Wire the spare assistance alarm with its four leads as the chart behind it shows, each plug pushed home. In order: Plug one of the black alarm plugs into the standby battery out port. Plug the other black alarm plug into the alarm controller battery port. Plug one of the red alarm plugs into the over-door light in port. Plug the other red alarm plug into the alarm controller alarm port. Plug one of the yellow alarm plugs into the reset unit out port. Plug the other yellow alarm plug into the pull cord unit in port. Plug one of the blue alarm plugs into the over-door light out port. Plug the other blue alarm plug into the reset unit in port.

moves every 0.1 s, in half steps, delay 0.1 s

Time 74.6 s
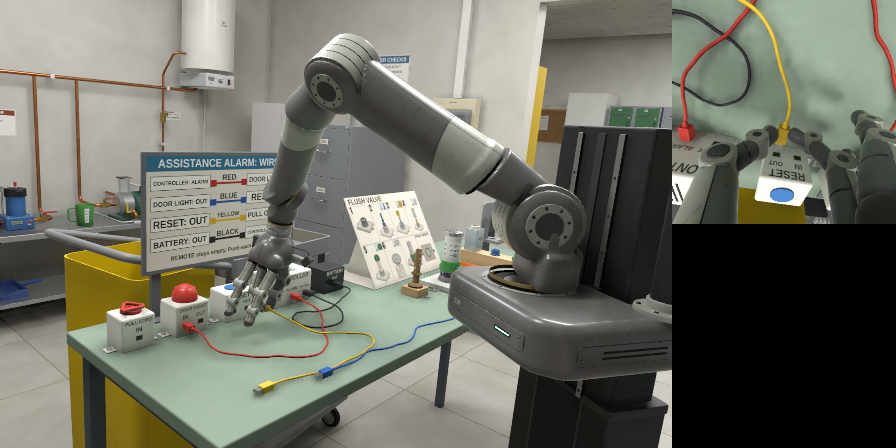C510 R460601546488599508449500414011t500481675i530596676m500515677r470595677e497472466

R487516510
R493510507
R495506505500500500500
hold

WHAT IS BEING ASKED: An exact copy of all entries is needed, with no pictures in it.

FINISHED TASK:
Wire the spare assistance alarm with its four leads as the chart behind it shows, each plug pushed home. In order: Plug one of the black alarm plugs into the standby battery out port. Plug the other black alarm plug into the alarm controller battery port. Plug one of the red alarm plugs into the over-door light in port. Plug the other red alarm plug into the alarm controller alarm port. Plug one of the yellow alarm plugs into the reset unit out port. Plug the other yellow alarm plug into the pull cord unit in port. Plug one of the blue alarm plugs into the over-door light out port. Plug the other blue alarm plug into the reset unit in port.

moves every 0.1 s, in half steps, delay 0.1 s

Time 74.6 s
C510 R460601546488599508449500414011t500481675i530596676m500515677r470595677e497472466

R487516510
R493510507
R495506505500500500500
hold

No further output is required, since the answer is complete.